This exhibit at the Cleveland Museum of Art could be your worst nightmare if you are allergic to latex or claustrophobic. For the rest of us it is a unique and enchanting experience. The exhibit features 27,000 purple balloons piled 8 feet deep in a room with mostly glass walls.
This installation is the work of British artist and musician Martin Creed. Entitled Half the Air in a Given Space, this concept was first created in 1998 with white balloons and has been reenacted several times since in different colors and configurations.
As the name suggests, half a room's entire volume is filled with
air-inflated balloons and then visitors are encouraged to walk through.
“It is important to me,” says Creed, “that the situation is normal,
that, as usual, the space is full of air; it’s just that half of it [is]
inside the balloons.”
Meant to evoke a sense of celebration and remembrance of childhood,
the installation is almost guaranteed to leave everyone giggling or with a smile on
their face.

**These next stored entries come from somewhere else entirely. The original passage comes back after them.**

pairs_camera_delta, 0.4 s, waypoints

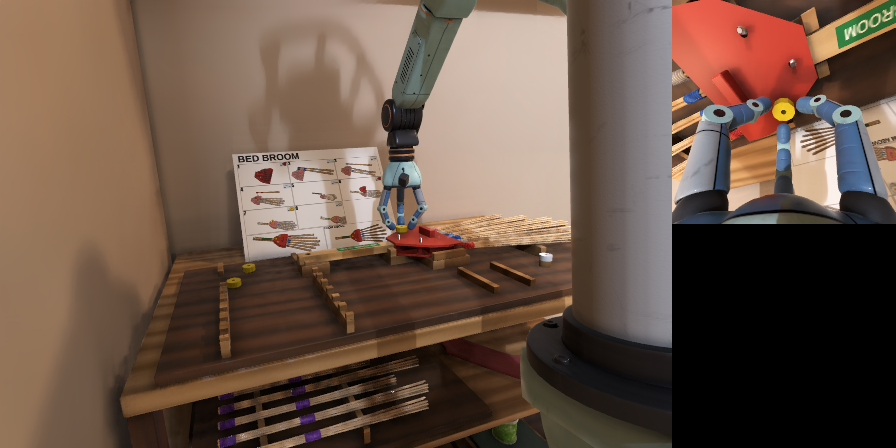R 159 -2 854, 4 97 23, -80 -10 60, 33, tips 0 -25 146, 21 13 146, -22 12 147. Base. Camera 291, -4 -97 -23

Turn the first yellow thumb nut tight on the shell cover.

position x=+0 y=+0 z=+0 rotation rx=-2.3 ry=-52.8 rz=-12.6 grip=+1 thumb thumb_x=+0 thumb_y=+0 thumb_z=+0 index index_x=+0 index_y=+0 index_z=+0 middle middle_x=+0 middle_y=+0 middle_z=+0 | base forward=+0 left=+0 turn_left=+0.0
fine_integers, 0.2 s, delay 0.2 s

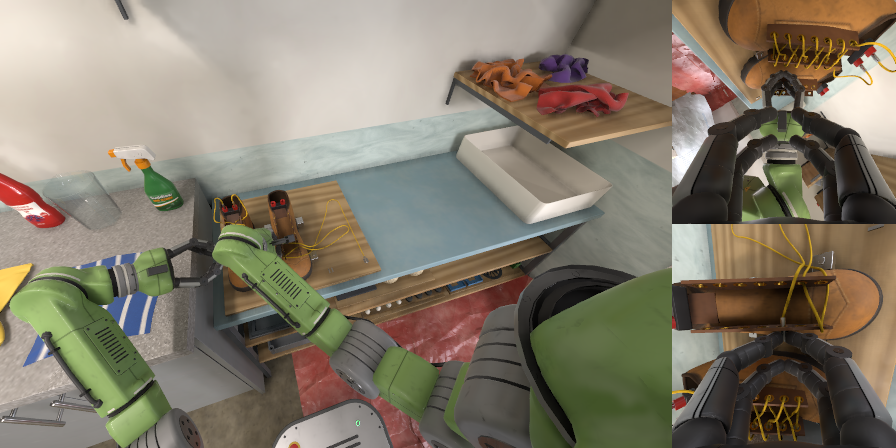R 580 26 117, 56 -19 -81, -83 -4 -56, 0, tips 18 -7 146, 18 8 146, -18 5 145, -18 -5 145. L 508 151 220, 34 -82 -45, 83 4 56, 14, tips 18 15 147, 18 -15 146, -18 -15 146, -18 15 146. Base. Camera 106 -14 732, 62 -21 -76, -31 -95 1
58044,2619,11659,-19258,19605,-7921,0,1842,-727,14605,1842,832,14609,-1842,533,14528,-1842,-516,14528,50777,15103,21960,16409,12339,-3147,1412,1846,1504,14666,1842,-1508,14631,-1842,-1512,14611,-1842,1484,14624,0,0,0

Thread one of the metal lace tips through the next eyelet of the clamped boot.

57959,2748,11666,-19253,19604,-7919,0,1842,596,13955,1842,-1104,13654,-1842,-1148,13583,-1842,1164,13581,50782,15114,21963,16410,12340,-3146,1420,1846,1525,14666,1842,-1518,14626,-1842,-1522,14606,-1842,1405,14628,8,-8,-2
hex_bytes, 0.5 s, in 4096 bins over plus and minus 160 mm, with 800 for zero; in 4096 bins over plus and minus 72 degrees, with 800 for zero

As you can see here one of the major challenges for exhibit staff is to get people in and out without loosing large quantities of balloons in the process.
Only 10 people were allowed in at a time and you flattened yourself as close to the glass as possible and slid in .

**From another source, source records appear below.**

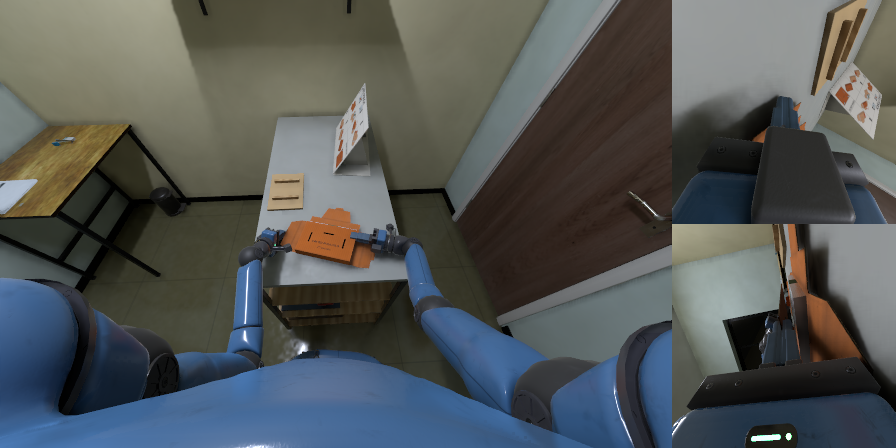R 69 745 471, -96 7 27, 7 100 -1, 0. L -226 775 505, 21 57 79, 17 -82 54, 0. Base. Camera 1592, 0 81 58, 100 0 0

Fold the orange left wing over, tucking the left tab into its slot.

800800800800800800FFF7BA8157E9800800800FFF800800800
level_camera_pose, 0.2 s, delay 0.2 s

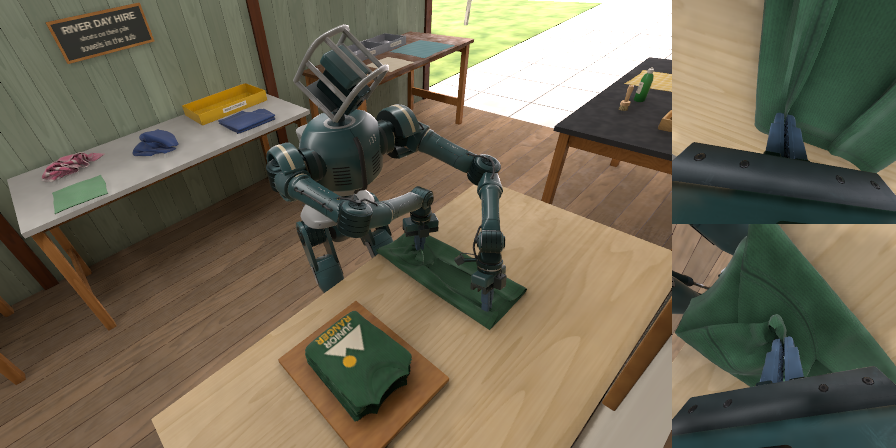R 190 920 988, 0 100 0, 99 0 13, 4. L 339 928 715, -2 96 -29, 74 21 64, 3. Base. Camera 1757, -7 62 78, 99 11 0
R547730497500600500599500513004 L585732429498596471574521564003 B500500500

Staff picked up and stuffed stray balloons back in.
Because this is a room with 16 foot ceilings, the balloons were 8 feet deep and once inside you were enveloped in a purple landscape. You heard rather than saw other people in the room unless they were extremely close. For me, initial navigation stayed along the perimeter until the situation grew more familiar and then I braved the depths of room central.

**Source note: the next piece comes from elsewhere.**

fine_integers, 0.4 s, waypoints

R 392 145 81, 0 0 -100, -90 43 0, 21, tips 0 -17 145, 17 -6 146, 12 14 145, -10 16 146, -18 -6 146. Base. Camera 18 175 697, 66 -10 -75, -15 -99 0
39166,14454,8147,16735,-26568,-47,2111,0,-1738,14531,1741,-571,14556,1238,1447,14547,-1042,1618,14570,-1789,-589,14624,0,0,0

It was a bright sunny day and taking pictures of the view through balloons proved entertaining. A cloudy day would likely yield a different experience.
And I found it hard to resist a little self portraiture in hard reflective surfaces.
If you want to encounter this phenomenon yourself, get a move on to the Cleveland Museum of Art. The exhibit closes November 25,2012 or you'll have to wait for another incarnation somewhere.
The link above takes you to the installation at the Rennie Gallery in Vancouver 2011. Watching it reminds me of the effect the balloons had on my hair. Having relatively straight and slick hair I thought dreadlocks were an impossibility for me. The balloons altered that idea.
If you watch the video, notice how much these adults are laughing.
Go see this, if you have the opportunity.
And if you are not allergic to latex or claustrophobic.